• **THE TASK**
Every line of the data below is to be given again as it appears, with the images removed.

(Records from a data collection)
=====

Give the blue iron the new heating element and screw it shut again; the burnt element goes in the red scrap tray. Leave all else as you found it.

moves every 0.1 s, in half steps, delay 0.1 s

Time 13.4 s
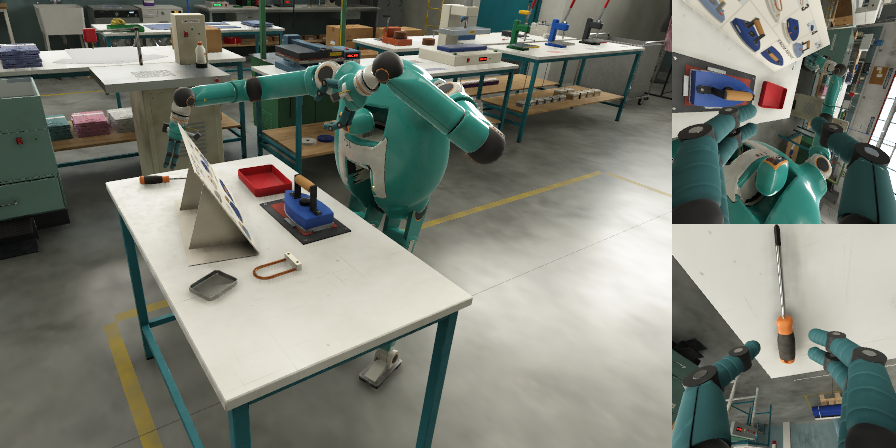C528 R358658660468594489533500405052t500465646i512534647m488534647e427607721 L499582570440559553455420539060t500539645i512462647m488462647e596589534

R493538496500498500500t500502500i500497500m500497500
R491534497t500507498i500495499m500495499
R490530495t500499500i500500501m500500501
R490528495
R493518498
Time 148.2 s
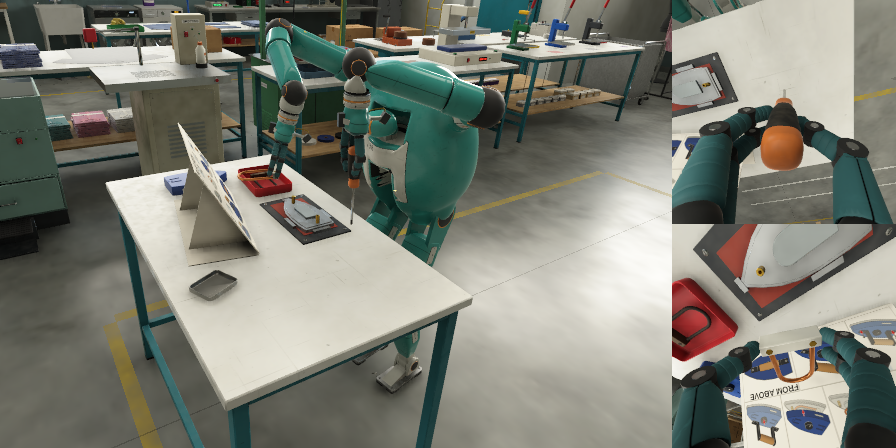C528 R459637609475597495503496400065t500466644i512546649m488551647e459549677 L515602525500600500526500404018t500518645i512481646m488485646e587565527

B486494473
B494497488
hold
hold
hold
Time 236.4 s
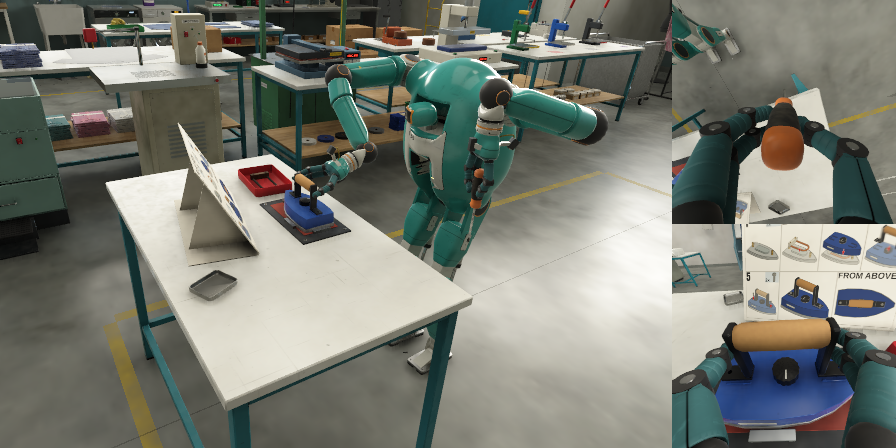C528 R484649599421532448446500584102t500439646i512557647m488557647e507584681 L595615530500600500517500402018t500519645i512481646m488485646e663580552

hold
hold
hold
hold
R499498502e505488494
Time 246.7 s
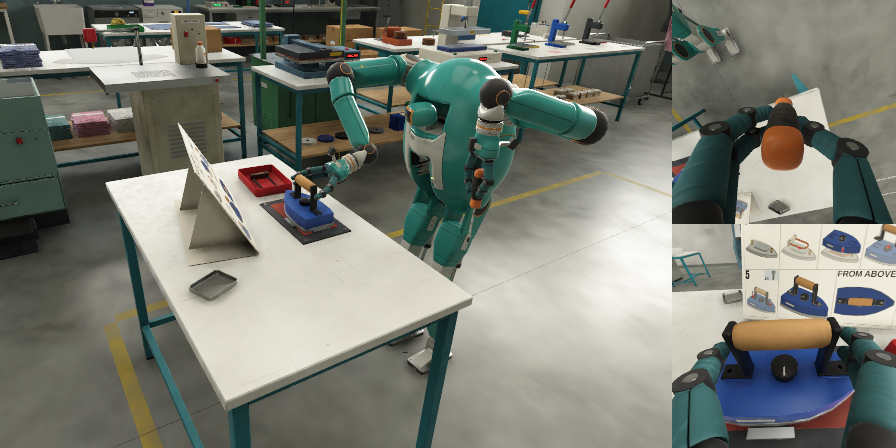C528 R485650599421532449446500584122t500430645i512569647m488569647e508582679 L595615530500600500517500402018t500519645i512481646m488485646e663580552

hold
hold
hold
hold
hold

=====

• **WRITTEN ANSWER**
Give the blue iron the new heating element and screw it shut again; the burnt element goes in the red scrap tray. Leave all else as you found it.

moves every 0.1 s, in half steps, delay 0.1 s

Time 13.4 s
C528 R358658660468594489533500405052t500465646i512534647m488534647e427607721 L499582570440559553455420539060t500539645i512462647m488462647e596589534

R493538496500498500500t500502500i500497500m500497500
R491534497t500507498i500495499m500495499
R490530495t500499500i500500501m500500501
R490528495
R493518498
Time 148.2 s
C528 R459637609475597495503496400065t500466644i512546649m488551647e459549677 L515602525500600500526500404018t500518645i512481646m488485646e587565527

B486494473
B494497488
hold
hold
hold
Time 236.4 s
C528 R484649599421532448446500584102t500439646i512557647m488557647e507584681 L595615530500600500517500402018t500519645i512481646m488485646e663580552

hold
hold
hold
hold
R499498502e505488494
Time 246.7 s
C528 R485650599421532449446500584122t500430645i512569647m488569647e508582679 L595615530500600500517500402018t500519645i512481646m488485646e663580552

hold
hold
hold
hold
hold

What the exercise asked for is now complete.